达兰台见唐翎面色不变,又凑上前:“你可看了我丹赫给你的婚书?你若看了便该知晓我丹赫对大雍可是满满的诚意。管你要多少牛羊、亦或是要逢年过节的朝拜礼仪,我丹赫都是允的。”
唐翎有些诧异:“婚书?既然亲事已经作罢,哪里还有婚书一说?”
达兰台大笑,露出了一口白牙,他肤色深,这模样显得憨憨的,说出来的话却是不憨:“公主,这契约一旦形成,若一方后悔,是不是该叫毁约?你们大雍毁约,我们丹赫却是言而有信的人。这婚书,该送还是要送的……”

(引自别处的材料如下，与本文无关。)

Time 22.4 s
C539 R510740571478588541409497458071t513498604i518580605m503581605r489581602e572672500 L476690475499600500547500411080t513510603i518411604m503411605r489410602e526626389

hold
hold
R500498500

他话还未说完,突然面色一变,跳出了亭子外,对着唐翎抱了拳道:“今日得幸见公主,日后有缘再会。”
说完,人便一溜烟的不见了。
唐翎心中正疑惑着,却见不远处走来两个身穿异服之人,心中明白这个达兰台是不想遇见的同行人。
她站起身,迎着这二人面走去,二人皆似无从察觉一般,昂首而过。
她心中很是奇怪,问秋岁道:“我看起来,像什么人?”
秋岁没反应过来:“哈?”
“看起来是寻常宫人,还是……还算有些身份之人?”
秋岁认认真真看了她一眼道:“公主仪表端庄,自然看起来是有身份之人。”
唐翎目光顺着二人走远的身影望去,目光幽深:“来做议和使臣的,应当是抱着以和为贵的目的而来。这二人态度这般高傲,实在是奇怪。”
秋岁道:“丹赫是蛮族,礼数想来不会周全,大概一时想不到。”
“兴许。”
秋岁说的话也有些道理,唐翎不做它想,回了熙淳宫。
晚间宫中为迎使臣开了宴席,唐翎本也要去,却莫名被唐樾派人传了话,说晚间在她这里用膳。
唐樾总是想一出是一出,她也懒得去想明明是要迎使臣,怎么却到了自己宫中。只叫人备好膳食,静候他来。